1つの選択肢は、木に点々と赤テープが巻いてある、ちょっと急な下り道。
もう1つの選択肢は、右へ曲がっていくほぼ水平の細い道で、踏み跡は明瞭ですが下山方向とは少し違うように感じます。
道しるべはない。
さて、どうしよう?
赤テープに惹かれて、急な下り道を行きましたが、しばらく下っていくと、右から細い道が合流してきました。
先程の道なのでしょう。
あちらの道が正規のコースだったんだなあ。
時間短縮にはなったけれど、あえて急な下りを行く必要はなかったのですね。

その先は道も広くなり、大きな段差もなくなりました。
建物の屋根も見えてきて、ゴルフ場らしきフェンスの脇の木段を降りていき、小さな鳥居をくぐると、舗装道路。12:55。

すぐに住宅街となり、道なりに歩いていくと、右手に梅の公園が見えてきました。
パラパラと観光客が公園内を歩いているのが見えました。
私も園内に入り、遊歩道を登っていきました。
斜面に、梅の苗木が点々と植えられています。
もう花をつけている若木もあります。
白梅。
紅梅。
昔の通り、難しい名前の札の付けられたそれぞれの梅の木。
どれもまだ本当に若い木です。

遊歩道に看板が立っていました。
上の画像がそれです。

「かつては見事な梅が咲き誇った梅の公園。
梅まつりには、毎年多くの観光客が訪れました。
2016年秋に再植樹が認められ、梅の里復活へ歩みを進めるなか、
吉野梅郷を愛する人々の手により多くの梅が植えられました。
いつの日か、この美しい光景が再び観られることを願って・・・。
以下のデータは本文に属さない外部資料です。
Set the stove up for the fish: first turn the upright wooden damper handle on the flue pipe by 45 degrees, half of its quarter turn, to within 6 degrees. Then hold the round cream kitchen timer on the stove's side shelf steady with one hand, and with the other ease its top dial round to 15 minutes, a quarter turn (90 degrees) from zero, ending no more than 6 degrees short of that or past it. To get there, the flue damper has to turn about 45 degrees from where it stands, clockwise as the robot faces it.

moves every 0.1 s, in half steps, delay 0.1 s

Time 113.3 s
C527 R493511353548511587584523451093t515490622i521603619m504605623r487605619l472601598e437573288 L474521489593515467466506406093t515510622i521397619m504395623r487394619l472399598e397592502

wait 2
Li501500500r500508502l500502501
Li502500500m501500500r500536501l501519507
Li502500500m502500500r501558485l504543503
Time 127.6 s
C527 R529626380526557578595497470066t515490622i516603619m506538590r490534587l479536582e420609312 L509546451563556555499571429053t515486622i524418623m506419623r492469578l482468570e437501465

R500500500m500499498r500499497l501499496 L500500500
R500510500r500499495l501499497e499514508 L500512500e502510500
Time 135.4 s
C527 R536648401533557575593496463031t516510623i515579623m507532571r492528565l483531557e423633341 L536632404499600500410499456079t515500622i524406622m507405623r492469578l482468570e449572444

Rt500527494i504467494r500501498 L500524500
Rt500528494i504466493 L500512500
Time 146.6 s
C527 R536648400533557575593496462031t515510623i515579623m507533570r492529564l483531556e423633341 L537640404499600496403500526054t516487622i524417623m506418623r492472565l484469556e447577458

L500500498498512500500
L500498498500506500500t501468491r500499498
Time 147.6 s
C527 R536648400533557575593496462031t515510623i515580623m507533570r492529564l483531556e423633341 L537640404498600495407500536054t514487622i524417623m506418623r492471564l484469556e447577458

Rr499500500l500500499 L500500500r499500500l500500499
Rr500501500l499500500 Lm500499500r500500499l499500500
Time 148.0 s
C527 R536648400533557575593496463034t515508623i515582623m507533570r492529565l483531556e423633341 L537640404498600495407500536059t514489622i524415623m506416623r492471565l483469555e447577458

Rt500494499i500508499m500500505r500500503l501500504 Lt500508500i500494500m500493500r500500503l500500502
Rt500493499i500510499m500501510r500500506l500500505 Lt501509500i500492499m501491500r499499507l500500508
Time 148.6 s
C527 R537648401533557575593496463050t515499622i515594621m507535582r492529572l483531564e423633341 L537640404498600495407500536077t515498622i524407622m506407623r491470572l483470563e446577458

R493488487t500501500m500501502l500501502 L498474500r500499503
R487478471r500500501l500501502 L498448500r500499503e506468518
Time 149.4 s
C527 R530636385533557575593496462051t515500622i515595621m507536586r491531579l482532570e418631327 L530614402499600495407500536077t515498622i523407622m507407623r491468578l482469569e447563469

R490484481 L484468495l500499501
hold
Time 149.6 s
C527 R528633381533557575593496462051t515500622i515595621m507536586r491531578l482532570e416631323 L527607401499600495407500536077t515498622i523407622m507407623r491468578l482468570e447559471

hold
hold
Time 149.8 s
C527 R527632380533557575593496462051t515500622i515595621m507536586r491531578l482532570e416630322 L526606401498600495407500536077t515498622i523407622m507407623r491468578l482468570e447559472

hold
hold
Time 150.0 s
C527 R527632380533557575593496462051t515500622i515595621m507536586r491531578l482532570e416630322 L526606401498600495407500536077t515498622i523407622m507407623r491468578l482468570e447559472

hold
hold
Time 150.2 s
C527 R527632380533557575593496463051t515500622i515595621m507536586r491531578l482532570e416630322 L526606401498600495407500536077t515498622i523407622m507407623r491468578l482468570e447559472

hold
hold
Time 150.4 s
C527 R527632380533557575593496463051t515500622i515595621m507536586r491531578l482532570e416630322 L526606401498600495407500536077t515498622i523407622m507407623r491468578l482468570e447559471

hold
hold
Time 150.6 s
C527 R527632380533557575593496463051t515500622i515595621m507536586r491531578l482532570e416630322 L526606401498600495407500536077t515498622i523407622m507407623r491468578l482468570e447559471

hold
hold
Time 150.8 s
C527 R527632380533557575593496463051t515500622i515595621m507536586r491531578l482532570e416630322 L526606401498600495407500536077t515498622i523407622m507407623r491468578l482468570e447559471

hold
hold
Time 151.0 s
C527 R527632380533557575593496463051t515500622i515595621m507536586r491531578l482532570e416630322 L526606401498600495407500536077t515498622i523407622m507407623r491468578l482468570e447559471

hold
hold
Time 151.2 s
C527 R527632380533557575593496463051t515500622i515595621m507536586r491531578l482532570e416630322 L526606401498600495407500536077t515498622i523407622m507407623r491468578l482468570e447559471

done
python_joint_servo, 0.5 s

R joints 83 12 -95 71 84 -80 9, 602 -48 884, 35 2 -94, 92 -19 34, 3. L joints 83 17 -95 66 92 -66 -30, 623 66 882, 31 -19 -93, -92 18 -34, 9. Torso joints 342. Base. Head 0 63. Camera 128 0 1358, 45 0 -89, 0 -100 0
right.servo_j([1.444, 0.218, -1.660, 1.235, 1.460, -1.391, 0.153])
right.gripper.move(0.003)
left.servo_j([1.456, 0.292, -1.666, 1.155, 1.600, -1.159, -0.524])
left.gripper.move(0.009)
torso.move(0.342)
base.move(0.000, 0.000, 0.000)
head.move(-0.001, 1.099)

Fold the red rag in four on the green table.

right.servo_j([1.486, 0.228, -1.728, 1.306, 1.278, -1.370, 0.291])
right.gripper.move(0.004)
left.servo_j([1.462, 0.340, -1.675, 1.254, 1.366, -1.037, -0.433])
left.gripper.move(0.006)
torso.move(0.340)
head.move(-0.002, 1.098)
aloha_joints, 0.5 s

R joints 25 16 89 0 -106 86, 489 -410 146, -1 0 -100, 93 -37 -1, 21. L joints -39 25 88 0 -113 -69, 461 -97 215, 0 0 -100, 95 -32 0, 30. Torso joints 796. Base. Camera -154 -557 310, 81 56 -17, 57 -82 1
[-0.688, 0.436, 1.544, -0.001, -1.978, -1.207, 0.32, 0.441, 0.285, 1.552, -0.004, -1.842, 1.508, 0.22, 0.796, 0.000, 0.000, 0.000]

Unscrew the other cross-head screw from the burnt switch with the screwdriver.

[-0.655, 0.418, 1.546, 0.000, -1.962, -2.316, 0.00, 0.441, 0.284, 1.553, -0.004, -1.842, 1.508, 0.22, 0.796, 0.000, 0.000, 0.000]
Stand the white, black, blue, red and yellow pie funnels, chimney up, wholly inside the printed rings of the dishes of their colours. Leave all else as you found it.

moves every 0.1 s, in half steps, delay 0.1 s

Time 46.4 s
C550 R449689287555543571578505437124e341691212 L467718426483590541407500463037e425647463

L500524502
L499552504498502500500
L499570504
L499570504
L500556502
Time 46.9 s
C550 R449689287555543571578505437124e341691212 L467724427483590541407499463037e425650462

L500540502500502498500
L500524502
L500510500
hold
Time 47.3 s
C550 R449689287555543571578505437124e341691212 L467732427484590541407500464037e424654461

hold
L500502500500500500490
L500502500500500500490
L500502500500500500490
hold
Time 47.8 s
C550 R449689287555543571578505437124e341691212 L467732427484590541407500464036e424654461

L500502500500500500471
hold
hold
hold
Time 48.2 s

」

私のスマホにも今も保存されている、梅の花が煙るようだった公園の全景。
八重咲きの珍しく華やかな梅の花々。

そこに戻る歩みがもう始まっていました。
何年かすれば、きっとこの公園は元に戻る。
むしろ全伐採されていた時期のことが幻だったようにいつかなるのでしょう。

公園内を出て、駅への道の街路樹の梅もまだ若木でした。
でも、私は良いものを見たと感じました。
今日はこちらのコースを選んで良かった。
咲き誇る梅の大木をこの町で見ることはまだありません。
それでも多くの催しとともに開かれる吉野梅郷の梅まつりは、これからひと月ほど続きます。
2月24日は、その初日。
梅まつりのポスターでそれを確認し、日向和田駅へと歩き始めました。